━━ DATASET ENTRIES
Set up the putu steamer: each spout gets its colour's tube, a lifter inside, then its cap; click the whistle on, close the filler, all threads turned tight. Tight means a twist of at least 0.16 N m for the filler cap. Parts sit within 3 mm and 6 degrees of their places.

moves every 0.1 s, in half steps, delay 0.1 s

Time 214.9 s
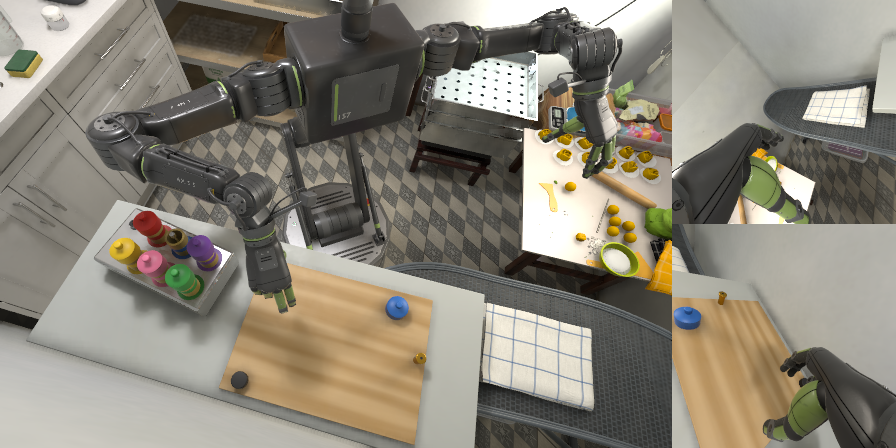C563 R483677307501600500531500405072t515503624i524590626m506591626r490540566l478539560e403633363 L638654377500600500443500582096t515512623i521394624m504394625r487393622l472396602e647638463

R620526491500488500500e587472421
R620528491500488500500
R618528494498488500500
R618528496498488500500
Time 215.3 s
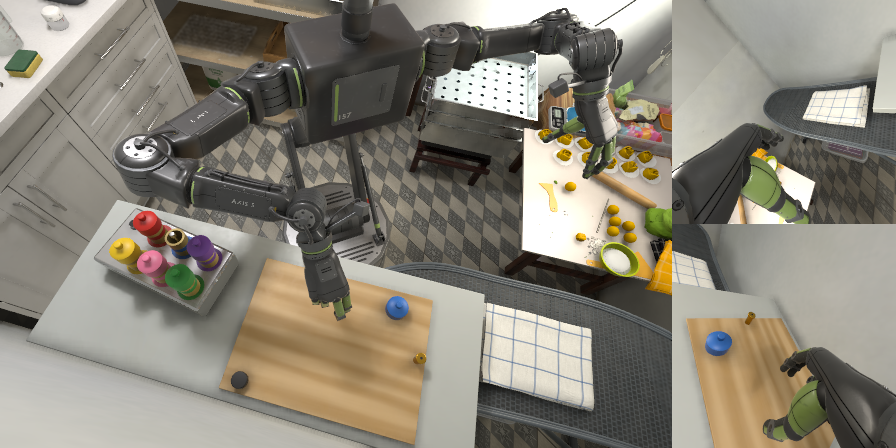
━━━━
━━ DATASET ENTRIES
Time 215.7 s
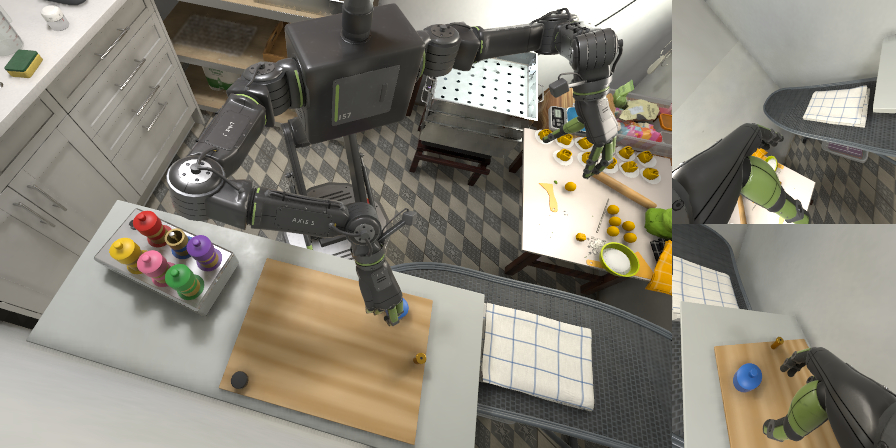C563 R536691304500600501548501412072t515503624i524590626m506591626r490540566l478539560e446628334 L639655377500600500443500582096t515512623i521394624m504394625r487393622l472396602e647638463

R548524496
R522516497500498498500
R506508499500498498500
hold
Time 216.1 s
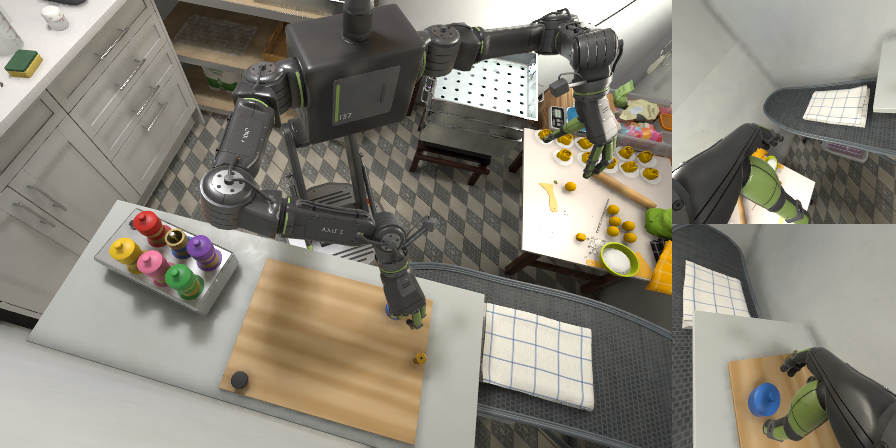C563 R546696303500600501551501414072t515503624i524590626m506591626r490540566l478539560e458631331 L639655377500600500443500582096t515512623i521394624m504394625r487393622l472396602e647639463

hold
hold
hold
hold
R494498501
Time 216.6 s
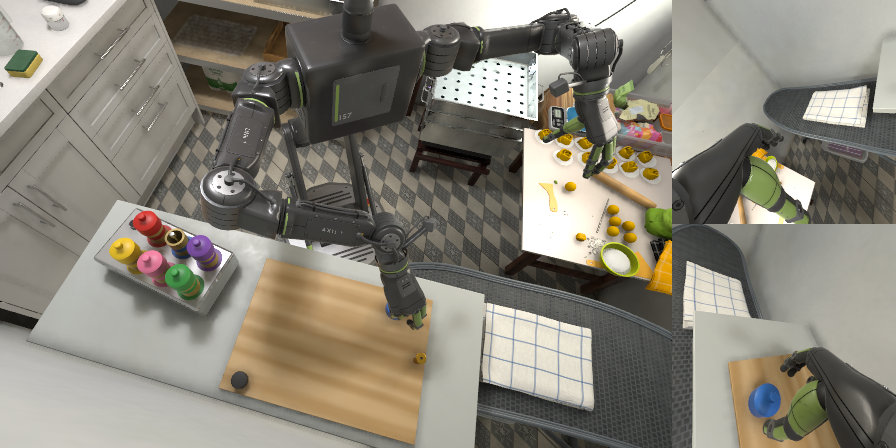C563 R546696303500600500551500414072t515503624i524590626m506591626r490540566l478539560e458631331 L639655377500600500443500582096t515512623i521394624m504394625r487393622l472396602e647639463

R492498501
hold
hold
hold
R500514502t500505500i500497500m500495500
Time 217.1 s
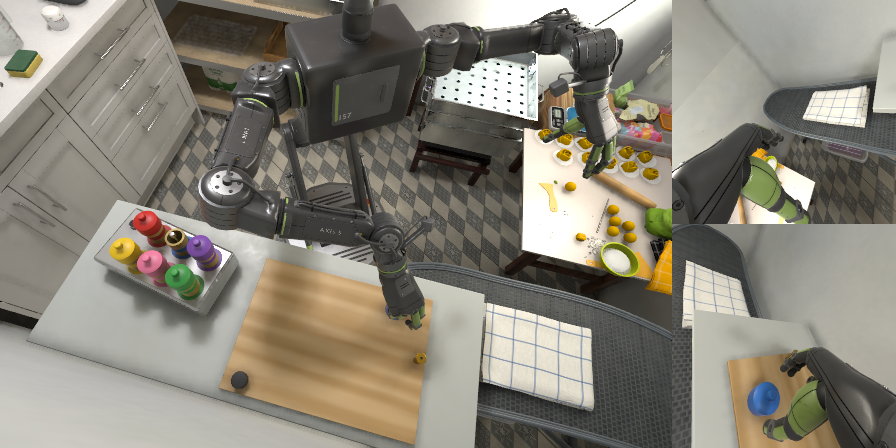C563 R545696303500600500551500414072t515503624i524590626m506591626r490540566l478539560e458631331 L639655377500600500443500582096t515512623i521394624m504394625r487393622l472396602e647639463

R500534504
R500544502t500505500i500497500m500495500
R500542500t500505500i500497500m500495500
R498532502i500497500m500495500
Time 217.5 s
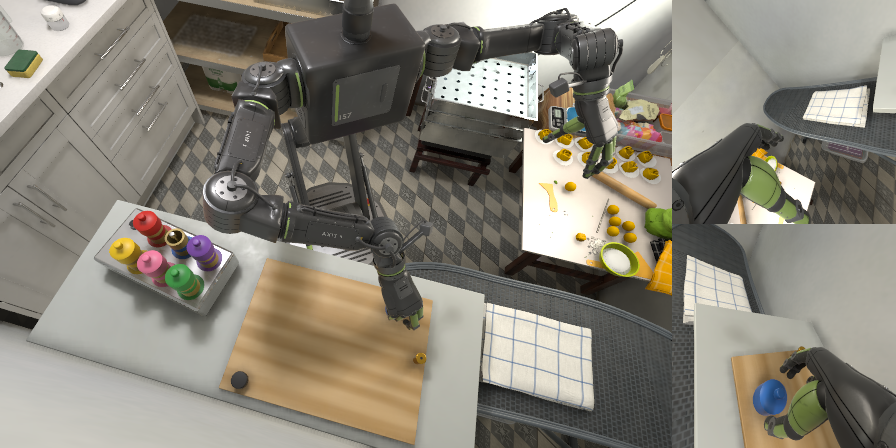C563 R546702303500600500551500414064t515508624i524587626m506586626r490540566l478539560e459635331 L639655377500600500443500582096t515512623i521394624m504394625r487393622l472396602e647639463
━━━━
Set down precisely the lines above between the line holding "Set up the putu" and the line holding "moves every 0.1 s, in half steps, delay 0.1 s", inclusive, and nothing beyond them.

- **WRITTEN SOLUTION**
Set up the putu steamer: each spout gets its colour's tube, a lifter inside, then its cap; click the whistle on, close the filler, all threads turned tight. Tight means a twist of at least 0.16 N m for the filler cap. Parts sit within 3 mm and 6 degrees of their places.

moves every 0.1 s, in half steps, delay 0.1 s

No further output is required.